У одного из квартирантов - Стюарта Моллисона - был хороший тенор, и в свободное время он выступал на разных концертах. В пансионе же он пел просто ради удовольствия. При встрече с нами в коридоре он иногда разражался арией, не забывая принять позу оперного артиста. Он обязательно исполнял какой-нибудь куплет, когда мы садились завтракать, а по вечерам пел нам под аккомпанемент своей жены-пианистки. Он был весел, всегда улыбался и относился к своему голосу как к доброму другу, с которым не хотел бы расстаться ни за что на свете.
Миссис Моллисон обычно только аккомпанировала мужу и никогда не играла для нашего развлечения, но вот Мэми Фультон занималась музыкой "всерьез", и при некоторой настойчивости ее можно было уговорить "исполнить" на пианино ту или иную музыкальную пьесу. При этом она всегда заранее извинялась за плохую игру, ссылаясь на то, что еще недостаточно разучила вещь, или на то, что она не в настроении. Затем она чаще всего называла один этюд Шопена. Я как-то сказал ей, что это произведение выражает в музыке то, что я хотел бы выразить словами, и она часто играла его. Вещь посвящалась мне.

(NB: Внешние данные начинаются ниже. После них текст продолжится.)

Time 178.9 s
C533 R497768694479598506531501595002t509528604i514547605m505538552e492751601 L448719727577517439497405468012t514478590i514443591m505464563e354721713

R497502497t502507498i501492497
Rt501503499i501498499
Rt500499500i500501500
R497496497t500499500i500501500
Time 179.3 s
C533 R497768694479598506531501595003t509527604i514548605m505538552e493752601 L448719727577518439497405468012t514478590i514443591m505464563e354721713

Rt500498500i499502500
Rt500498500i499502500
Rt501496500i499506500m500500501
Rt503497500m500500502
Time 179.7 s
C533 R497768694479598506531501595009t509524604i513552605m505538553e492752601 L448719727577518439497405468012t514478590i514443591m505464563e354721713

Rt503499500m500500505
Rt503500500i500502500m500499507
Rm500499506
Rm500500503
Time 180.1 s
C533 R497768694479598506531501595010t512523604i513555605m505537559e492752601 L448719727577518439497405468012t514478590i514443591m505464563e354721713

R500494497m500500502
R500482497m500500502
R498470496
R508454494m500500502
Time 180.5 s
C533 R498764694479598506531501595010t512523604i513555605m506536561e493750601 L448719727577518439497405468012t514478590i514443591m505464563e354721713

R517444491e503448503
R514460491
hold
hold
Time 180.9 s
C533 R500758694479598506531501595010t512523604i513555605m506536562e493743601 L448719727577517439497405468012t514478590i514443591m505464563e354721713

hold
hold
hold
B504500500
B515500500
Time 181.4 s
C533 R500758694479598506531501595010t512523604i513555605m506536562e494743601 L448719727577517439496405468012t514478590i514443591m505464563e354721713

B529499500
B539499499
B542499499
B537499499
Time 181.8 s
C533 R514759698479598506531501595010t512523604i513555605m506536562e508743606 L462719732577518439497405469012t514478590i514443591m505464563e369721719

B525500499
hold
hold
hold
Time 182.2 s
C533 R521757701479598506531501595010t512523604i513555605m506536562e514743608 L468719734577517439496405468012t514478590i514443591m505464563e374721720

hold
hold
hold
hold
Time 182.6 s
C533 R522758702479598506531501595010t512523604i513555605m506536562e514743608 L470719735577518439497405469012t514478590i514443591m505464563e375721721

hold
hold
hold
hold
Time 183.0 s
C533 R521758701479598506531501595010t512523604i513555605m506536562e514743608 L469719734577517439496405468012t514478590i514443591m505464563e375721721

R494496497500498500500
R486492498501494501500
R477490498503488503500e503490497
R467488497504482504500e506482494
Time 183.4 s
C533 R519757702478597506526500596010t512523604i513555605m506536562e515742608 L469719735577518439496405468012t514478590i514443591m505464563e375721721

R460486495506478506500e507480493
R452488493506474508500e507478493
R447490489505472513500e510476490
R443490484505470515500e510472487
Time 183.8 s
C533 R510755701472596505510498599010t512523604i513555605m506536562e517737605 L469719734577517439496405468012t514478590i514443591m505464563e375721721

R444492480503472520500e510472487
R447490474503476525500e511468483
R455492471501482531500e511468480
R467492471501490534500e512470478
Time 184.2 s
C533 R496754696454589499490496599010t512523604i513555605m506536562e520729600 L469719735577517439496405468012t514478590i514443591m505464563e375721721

За столом Мэми сидела рядом со мной и неизменно одаряла меня двумя улыбками - одной, когда садилась за стол, и другой, когда вставала из-за стола. Ей было лет двадцать с чем-то, она была излишне полна, с кудрявыми темными волосами, с застенчивыми глазами. Платья никогда не сидели на ней хорошо. Одежда и обувь были всегда ей малы - покупая, она обычно называла размер номером меньше, чтобы показаться изящнее, чем была на самом деле.
Она была бы вполне счастлива, если бы не заботы о своей внешности, отравлявшие ей жизнь. В гостиной она выбирала кресло с высокими подлокотниками, которые скрывали бы ее полноту. Предпочитала темные уголки и делала все, чтобы не привлекать к себе внимания.
Малейший намек на полноту заставлял ее мучительно краснеть. Временами она переходила на специальную диету и в эти дни съедала за обедом лишь немного мяса и овощей; затем следовала минута болезненной нерешительности, после чего она украдкой брала с блюда кусок сладкого пирога и поспешно с ним расправлялась.
- Да, Алан, вам не так-то легко будет добиться успеха, - заметила она как-то вечером, когда я признался ей, что деньги интересуют меня очень мало.
Ей не нравился мистер Бурмейстер - швейцарец по рождению и скрипач. У него были седые усы, он был хорош собой и с восторгом отзывался о прекрасных фигурах австралийских девушек. Зато ей нравился мистер Гулливер, - он тоже "всерьез" играл на пианино. Женщины его не интересовали. "Моя единственная страсть - музыка", - сказал он как-то, обмениваясь понимающим взглядом с Мэми.